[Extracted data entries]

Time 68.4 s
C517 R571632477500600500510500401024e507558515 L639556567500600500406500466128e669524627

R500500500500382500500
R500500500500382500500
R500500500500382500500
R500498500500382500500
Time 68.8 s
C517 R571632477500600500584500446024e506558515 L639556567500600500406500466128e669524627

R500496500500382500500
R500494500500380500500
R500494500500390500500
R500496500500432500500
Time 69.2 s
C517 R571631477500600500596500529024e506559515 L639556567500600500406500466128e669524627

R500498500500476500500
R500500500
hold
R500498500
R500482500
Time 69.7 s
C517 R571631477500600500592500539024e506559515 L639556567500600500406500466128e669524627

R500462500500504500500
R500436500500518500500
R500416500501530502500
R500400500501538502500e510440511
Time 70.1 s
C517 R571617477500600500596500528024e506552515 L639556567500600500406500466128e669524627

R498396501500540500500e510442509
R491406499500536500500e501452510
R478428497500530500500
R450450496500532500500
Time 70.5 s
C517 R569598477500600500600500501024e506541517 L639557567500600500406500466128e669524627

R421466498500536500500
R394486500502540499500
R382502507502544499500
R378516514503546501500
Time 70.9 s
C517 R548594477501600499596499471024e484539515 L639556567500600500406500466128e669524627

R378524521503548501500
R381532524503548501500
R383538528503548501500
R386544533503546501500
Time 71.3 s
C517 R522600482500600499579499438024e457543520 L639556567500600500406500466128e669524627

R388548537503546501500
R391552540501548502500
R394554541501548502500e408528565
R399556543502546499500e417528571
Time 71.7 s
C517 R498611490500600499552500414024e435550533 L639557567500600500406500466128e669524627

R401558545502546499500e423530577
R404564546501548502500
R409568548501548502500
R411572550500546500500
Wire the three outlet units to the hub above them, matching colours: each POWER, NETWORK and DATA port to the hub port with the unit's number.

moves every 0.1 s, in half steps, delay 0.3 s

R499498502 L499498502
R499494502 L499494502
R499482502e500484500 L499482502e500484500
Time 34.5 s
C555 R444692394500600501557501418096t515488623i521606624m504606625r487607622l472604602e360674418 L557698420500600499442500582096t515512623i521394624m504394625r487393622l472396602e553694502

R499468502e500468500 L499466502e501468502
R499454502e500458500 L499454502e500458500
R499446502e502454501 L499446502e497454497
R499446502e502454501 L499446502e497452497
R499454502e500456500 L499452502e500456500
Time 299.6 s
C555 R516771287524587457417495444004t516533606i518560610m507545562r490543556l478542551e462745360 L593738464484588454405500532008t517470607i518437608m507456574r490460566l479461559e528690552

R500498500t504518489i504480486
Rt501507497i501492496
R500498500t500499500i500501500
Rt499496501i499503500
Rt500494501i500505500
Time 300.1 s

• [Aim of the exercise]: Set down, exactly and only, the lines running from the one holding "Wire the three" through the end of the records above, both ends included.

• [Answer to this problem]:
Wire the three outlet units to the hub above them, matching colours: each POWER, NETWORK and DATA port to the hub port with the unit's number.

moves every 0.1 s, in half steps, delay 0.3 s

R499498502 L499498502
R499494502 L499494502
R499482502e500484500 L499482502e500484500
Time 34.5 s
C555 R444692394500600501557501418096t515488623i521606624m504606625r487607622l472604602e360674418 L557698420500600499442500582096t515512623i521394624m504394625r487393622l472396602e553694502

R499468502e500468500 L499466502e501468502
R499454502e500458500 L499454502e500458500
R499446502e502454501 L499446502e497454497
R499446502e502454501 L499446502e497452497
R499454502e500456500 L499452502e500456500
Time 299.6 s
C555 R516771287524587457417495444004t516533606i518560610m507545562r490543556l478542551e462745360 L593738464484588454405500532008t517470607i518437608m507456574r490460566l479461559e528690552

R500498500t504518489i504480486
Rt501507497i501492496
R500498500t500499500i500501500
Rt499496501i499503500
Rt500494501i500505500
Time 300.1 s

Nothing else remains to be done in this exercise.